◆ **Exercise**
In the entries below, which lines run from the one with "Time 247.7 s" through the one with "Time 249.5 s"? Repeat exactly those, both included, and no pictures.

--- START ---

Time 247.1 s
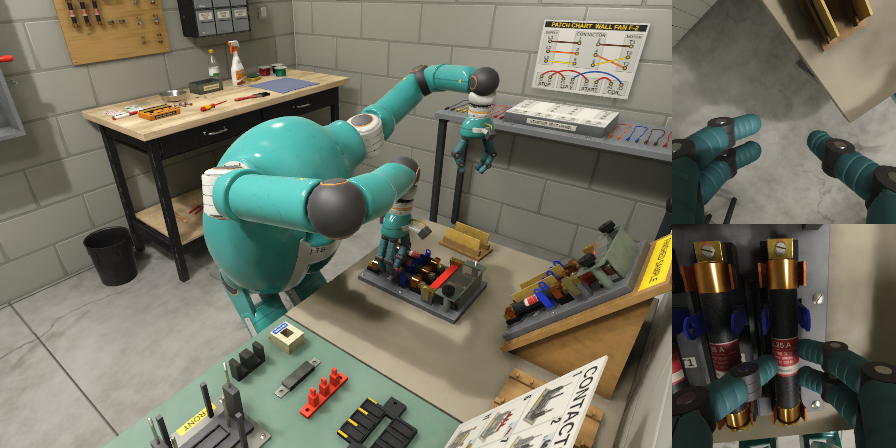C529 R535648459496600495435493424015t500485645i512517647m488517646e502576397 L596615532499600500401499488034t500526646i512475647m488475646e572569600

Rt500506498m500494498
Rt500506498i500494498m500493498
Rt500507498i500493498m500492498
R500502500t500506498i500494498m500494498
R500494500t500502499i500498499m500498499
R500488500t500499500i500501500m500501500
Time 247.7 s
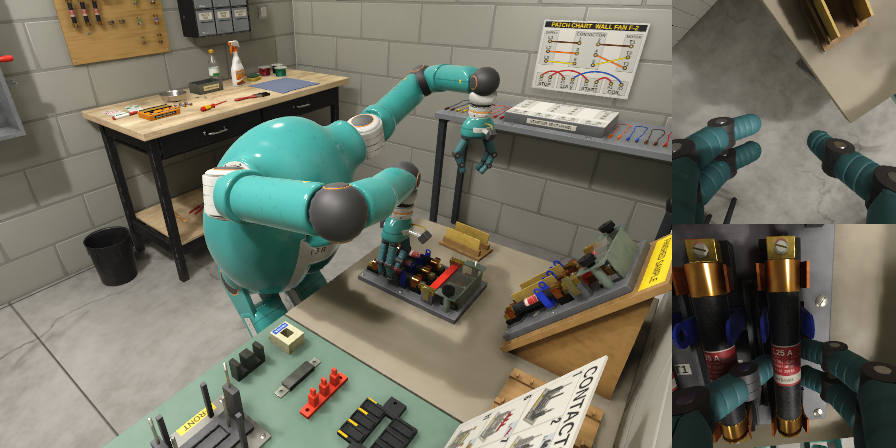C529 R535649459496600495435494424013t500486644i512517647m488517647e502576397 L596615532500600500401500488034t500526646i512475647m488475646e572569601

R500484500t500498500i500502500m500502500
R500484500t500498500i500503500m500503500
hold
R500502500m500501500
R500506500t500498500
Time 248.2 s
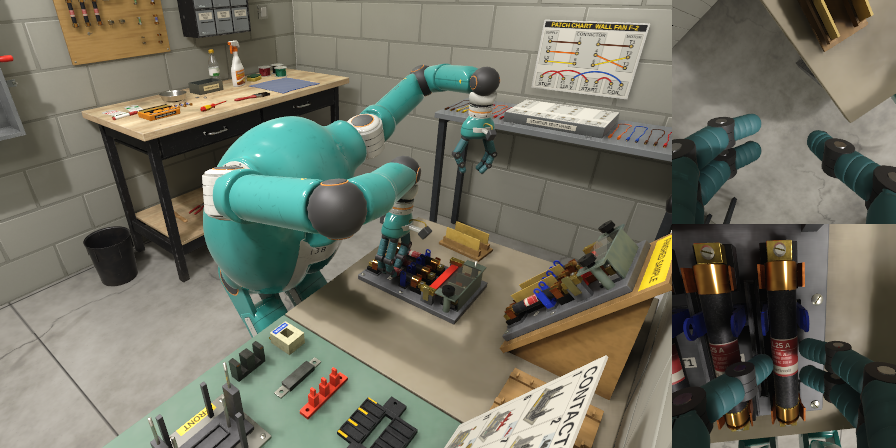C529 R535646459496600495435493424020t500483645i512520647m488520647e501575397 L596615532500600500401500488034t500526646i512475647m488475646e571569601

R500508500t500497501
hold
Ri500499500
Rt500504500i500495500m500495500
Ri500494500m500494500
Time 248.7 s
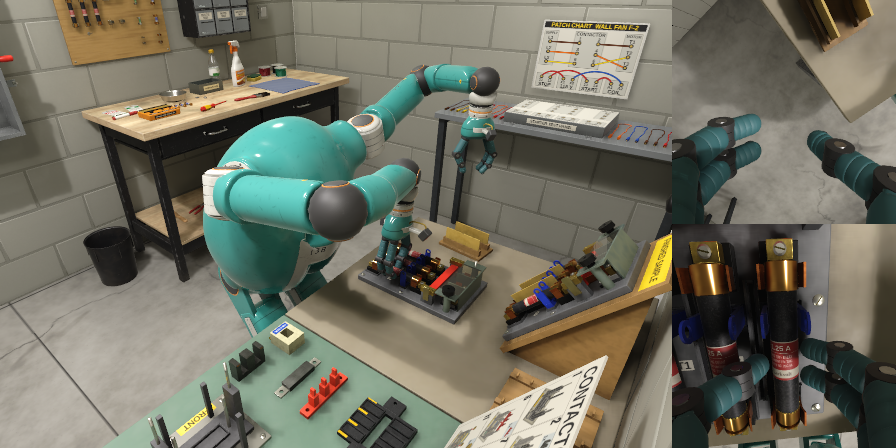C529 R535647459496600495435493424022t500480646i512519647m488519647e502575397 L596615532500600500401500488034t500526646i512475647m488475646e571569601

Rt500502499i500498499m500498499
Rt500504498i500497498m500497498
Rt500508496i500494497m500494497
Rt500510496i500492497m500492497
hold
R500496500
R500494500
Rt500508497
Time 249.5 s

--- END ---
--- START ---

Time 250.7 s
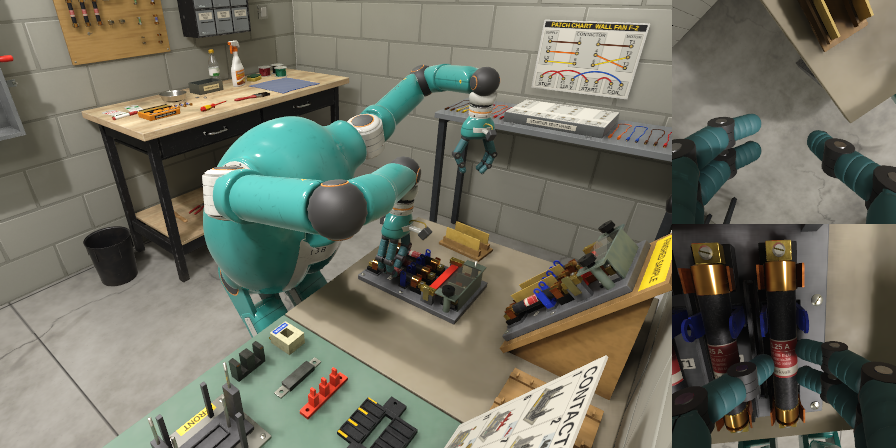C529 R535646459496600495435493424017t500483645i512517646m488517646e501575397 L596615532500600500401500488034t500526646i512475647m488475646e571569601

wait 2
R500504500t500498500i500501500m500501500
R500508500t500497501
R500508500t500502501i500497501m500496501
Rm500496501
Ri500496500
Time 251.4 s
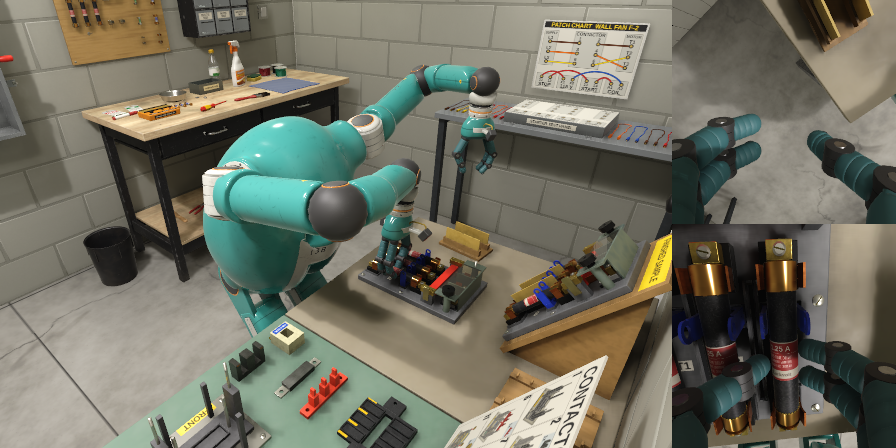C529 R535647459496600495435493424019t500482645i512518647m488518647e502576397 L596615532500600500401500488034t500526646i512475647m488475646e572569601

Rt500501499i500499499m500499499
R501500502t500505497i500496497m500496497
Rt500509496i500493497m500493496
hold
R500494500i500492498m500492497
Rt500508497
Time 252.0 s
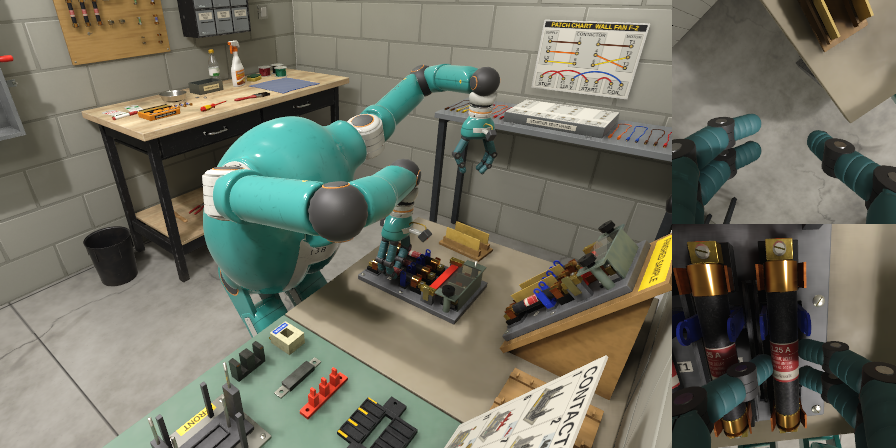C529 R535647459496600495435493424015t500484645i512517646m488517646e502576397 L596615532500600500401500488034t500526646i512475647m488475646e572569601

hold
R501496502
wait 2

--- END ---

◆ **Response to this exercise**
Time 247.7 s
C529 R535649459496600495435494424013t500486644i512517647m488517647e502576397 L596615532500600500401500488034t500526646i512475647m488475646e572569601

R500484500t500498500i500502500m500502500
R500484500t500498500i500503500m500503500
hold
R500502500m500501500
R500506500t500498500
Time 248.2 s
C529 R535646459496600495435493424020t500483645i512520647m488520647e501575397 L596615532500600500401500488034t500526646i512475647m488475646e571569601

R500508500t500497501
hold
Ri500499500
Rt500504500i500495500m500495500
Ri500494500m500494500
Time 248.7 s
C529 R535647459496600495435493424022t500480646i512519647m488519647e502575397 L596615532500600500401500488034t500526646i512475647m488475646e571569601

Rt500502499i500498499m500498499
Rt500504498i500497498m500497498
Rt500508496i500494497m500494497
Rt500510496i500492497m500492497
hold
R500496500
R500494500
Rt500508497
Time 249.5 s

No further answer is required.